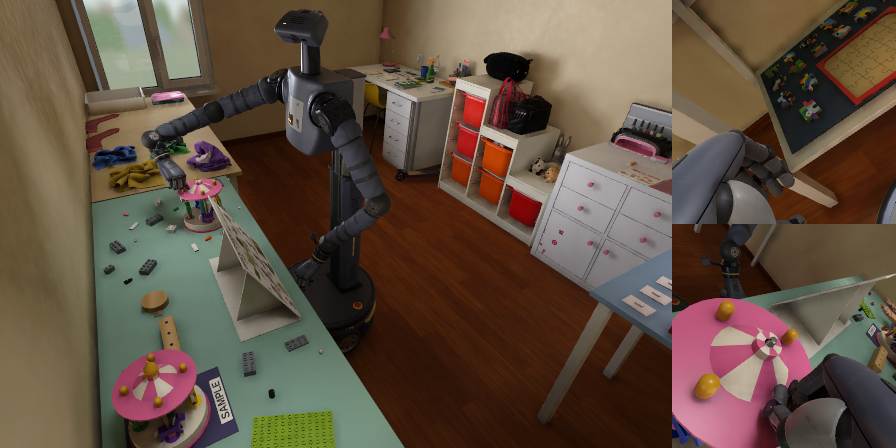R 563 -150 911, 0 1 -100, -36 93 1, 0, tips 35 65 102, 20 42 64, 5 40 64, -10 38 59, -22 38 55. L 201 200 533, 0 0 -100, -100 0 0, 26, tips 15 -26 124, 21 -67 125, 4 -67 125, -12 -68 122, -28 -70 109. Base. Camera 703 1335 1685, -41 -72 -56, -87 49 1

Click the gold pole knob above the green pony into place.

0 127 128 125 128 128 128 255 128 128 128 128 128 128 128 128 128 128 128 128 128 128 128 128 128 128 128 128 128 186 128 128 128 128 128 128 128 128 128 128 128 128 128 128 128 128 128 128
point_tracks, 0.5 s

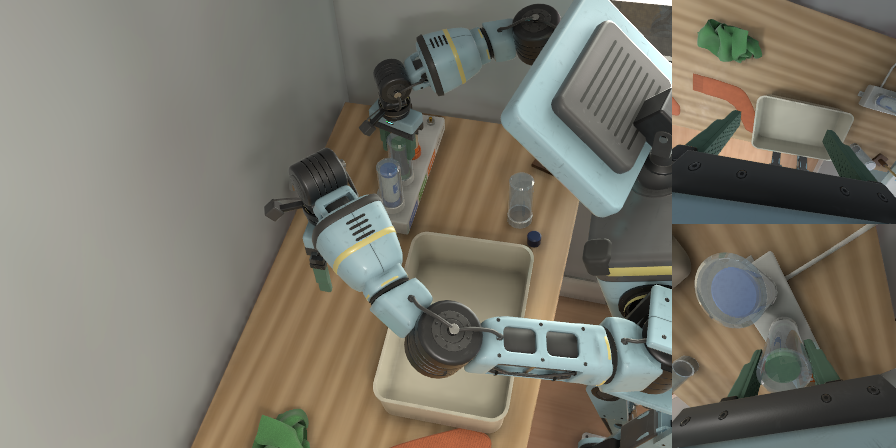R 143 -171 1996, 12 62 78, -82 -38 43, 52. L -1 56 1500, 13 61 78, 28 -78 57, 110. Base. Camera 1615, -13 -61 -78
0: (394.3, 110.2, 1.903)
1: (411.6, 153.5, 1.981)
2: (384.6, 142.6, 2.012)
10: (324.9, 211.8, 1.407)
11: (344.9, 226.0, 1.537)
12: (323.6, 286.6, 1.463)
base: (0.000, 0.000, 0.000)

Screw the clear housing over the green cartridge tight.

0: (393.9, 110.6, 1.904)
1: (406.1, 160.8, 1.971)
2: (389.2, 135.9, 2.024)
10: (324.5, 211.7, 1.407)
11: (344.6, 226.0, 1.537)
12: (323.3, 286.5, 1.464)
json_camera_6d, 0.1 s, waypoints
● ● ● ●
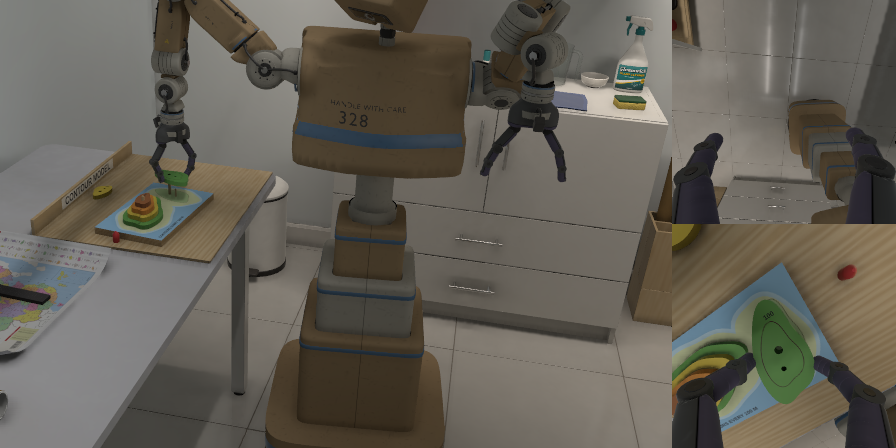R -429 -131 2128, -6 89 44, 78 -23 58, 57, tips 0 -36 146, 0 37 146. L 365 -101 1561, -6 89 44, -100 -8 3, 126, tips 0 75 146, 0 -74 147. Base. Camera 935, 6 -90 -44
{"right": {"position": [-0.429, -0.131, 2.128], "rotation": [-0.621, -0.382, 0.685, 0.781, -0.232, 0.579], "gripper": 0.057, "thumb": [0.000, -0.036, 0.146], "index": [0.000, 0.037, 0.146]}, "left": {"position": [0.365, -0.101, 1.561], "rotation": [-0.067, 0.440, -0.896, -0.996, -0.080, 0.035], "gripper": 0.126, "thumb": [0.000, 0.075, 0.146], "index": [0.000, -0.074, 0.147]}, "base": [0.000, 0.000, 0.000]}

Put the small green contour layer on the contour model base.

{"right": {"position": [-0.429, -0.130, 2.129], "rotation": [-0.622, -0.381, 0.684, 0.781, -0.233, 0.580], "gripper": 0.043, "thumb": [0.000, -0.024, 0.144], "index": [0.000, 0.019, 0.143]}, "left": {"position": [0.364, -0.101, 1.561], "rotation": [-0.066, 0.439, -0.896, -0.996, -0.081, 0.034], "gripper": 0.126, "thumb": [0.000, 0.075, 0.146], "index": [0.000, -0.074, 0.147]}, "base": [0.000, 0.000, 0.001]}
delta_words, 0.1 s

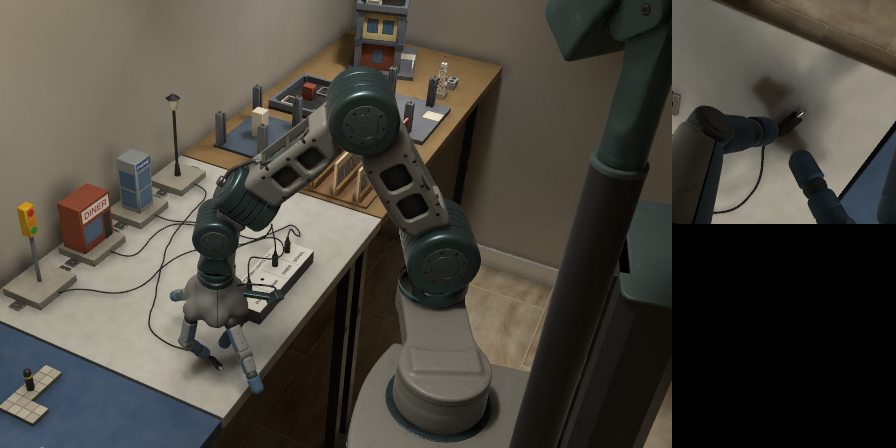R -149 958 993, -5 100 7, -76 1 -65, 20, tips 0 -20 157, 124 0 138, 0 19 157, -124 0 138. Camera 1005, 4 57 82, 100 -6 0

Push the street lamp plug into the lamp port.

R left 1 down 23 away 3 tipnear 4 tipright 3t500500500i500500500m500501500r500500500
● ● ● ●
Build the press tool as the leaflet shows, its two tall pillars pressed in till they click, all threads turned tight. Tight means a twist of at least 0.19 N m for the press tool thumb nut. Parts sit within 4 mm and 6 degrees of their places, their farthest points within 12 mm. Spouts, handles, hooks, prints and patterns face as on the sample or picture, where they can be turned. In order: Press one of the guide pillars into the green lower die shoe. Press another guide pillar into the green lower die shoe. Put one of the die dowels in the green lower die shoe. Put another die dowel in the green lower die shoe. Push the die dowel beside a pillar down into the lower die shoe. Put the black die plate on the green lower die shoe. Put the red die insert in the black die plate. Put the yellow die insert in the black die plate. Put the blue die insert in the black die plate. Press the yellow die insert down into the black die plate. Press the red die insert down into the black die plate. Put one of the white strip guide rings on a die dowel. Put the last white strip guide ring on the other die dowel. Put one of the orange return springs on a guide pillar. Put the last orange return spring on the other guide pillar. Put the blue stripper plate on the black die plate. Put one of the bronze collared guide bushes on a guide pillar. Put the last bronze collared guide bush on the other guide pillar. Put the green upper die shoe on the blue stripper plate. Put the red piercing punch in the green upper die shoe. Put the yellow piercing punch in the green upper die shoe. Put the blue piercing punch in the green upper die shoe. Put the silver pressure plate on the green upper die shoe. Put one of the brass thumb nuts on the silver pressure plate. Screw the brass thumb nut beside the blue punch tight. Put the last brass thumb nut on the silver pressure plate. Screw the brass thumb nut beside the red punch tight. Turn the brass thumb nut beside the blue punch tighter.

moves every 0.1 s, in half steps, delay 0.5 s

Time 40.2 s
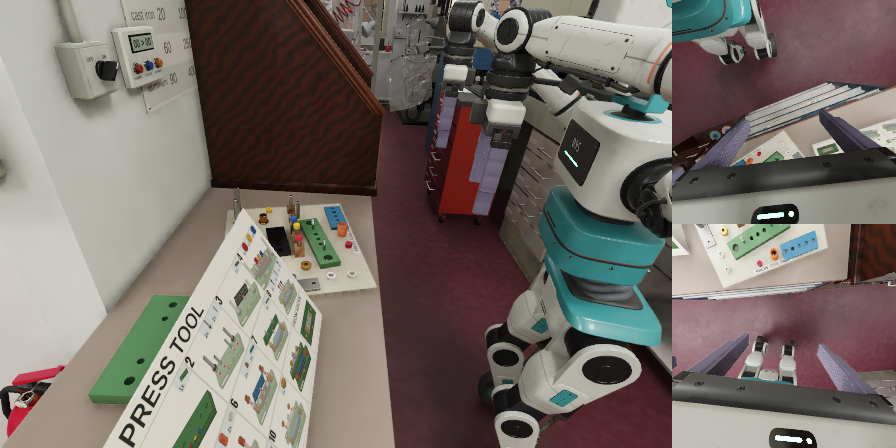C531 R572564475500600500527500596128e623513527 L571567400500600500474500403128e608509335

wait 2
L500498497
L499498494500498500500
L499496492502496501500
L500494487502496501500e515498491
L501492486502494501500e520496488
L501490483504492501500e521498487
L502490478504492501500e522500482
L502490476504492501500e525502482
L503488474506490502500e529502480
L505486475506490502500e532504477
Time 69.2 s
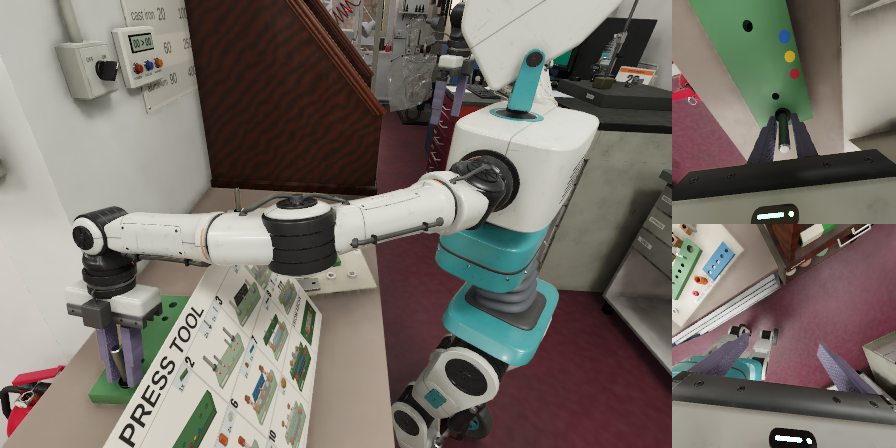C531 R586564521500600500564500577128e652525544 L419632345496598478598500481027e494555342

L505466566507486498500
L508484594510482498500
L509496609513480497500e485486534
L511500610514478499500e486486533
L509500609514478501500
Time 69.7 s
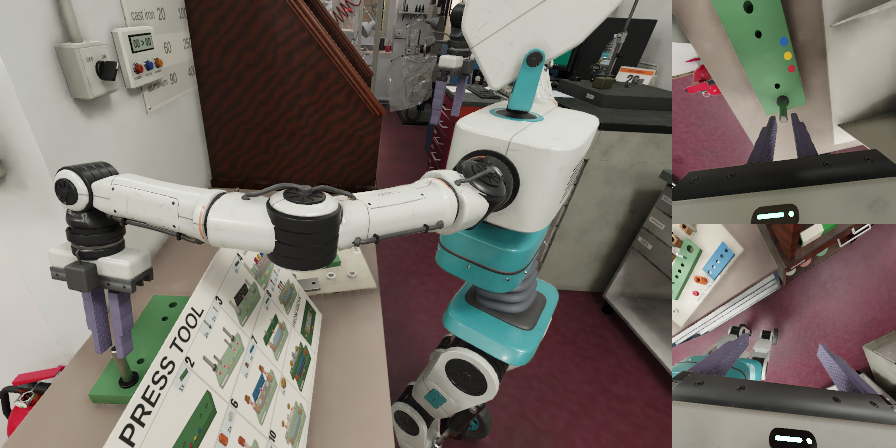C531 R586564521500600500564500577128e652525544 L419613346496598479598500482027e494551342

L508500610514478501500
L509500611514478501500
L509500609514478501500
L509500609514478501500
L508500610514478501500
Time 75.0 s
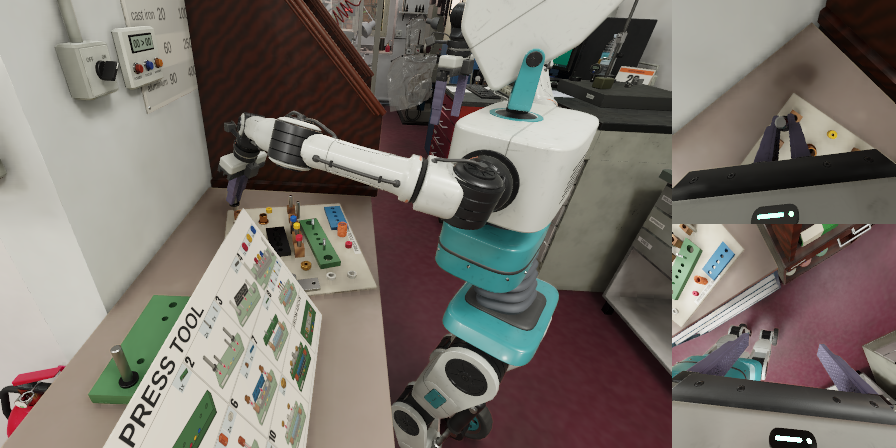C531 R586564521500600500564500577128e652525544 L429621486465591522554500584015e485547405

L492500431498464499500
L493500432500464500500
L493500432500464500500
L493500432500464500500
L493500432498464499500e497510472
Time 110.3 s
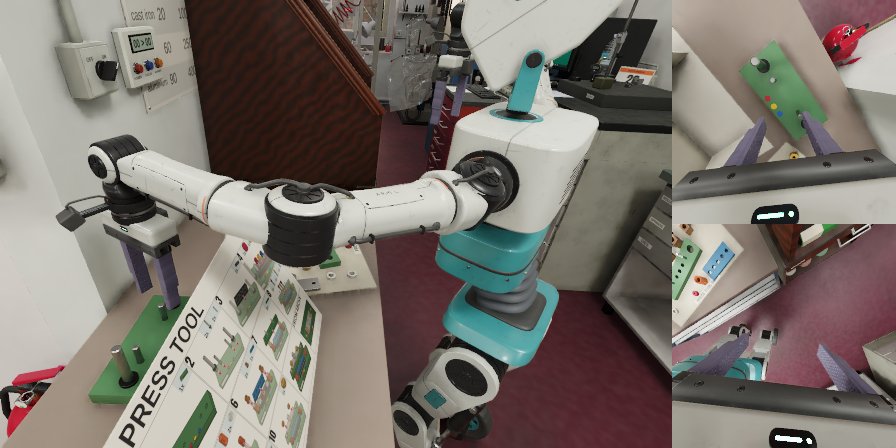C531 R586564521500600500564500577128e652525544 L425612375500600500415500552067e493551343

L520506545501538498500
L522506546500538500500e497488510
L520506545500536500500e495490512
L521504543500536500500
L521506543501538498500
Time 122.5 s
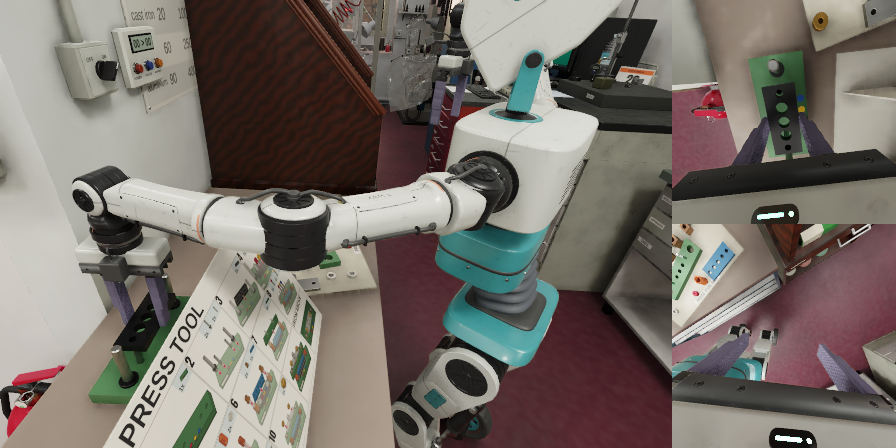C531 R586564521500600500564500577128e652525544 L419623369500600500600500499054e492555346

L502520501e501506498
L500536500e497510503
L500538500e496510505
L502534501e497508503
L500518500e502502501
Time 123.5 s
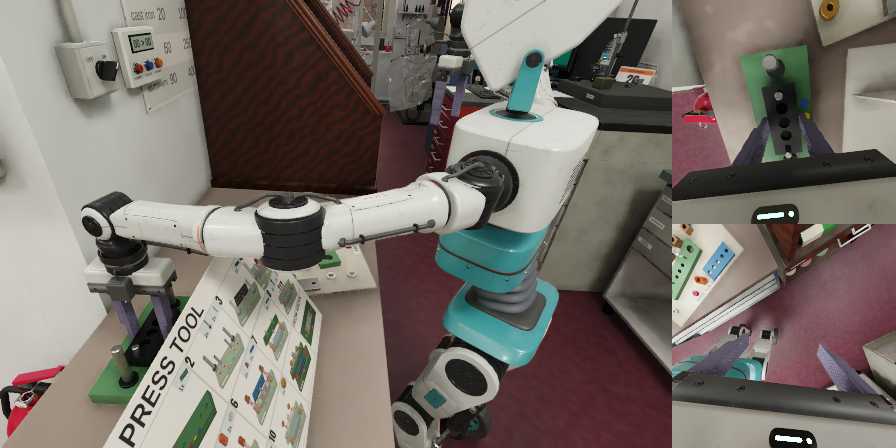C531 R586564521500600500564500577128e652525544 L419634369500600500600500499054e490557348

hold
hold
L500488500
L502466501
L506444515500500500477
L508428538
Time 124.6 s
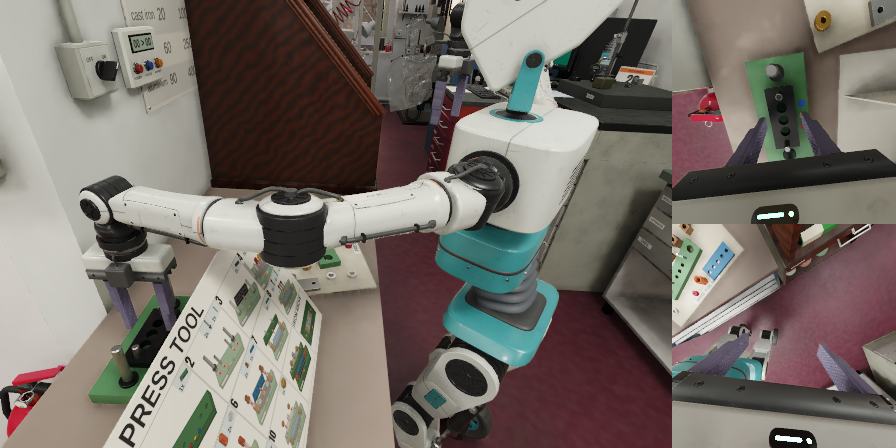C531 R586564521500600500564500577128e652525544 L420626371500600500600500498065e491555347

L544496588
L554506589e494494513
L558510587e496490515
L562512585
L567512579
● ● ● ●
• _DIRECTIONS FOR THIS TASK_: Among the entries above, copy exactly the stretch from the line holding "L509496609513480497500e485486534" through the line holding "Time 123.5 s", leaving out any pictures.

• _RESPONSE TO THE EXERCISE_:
L509496609513480497500e485486534
L511500610514478499500e486486533
L509500609514478501500
Time 69.7 s
C531 R586564521500600500564500577128e652525544 L419613346496598479598500482027e494551342

L508500610514478501500
L509500611514478501500
L509500609514478501500
L509500609514478501500
L508500610514478501500
Time 75.0 s
C531 R586564521500600500564500577128e652525544 L429621486465591522554500584015e485547405

L492500431498464499500
L493500432500464500500
L493500432500464500500
L493500432500464500500
L493500432498464499500e497510472
Time 110.3 s
C531 R586564521500600500564500577128e652525544 L425612375500600500415500552067e493551343

L520506545501538498500
L522506546500538500500e497488510
L520506545500536500500e495490512
L521504543500536500500
L521506543501538498500
Time 122.5 s
C531 R586564521500600500564500577128e652525544 L419623369500600500600500499054e492555346

L502520501e501506498
L500536500e497510503
L500538500e496510505
L502534501e497508503
L500518500e502502501
Time 123.5 s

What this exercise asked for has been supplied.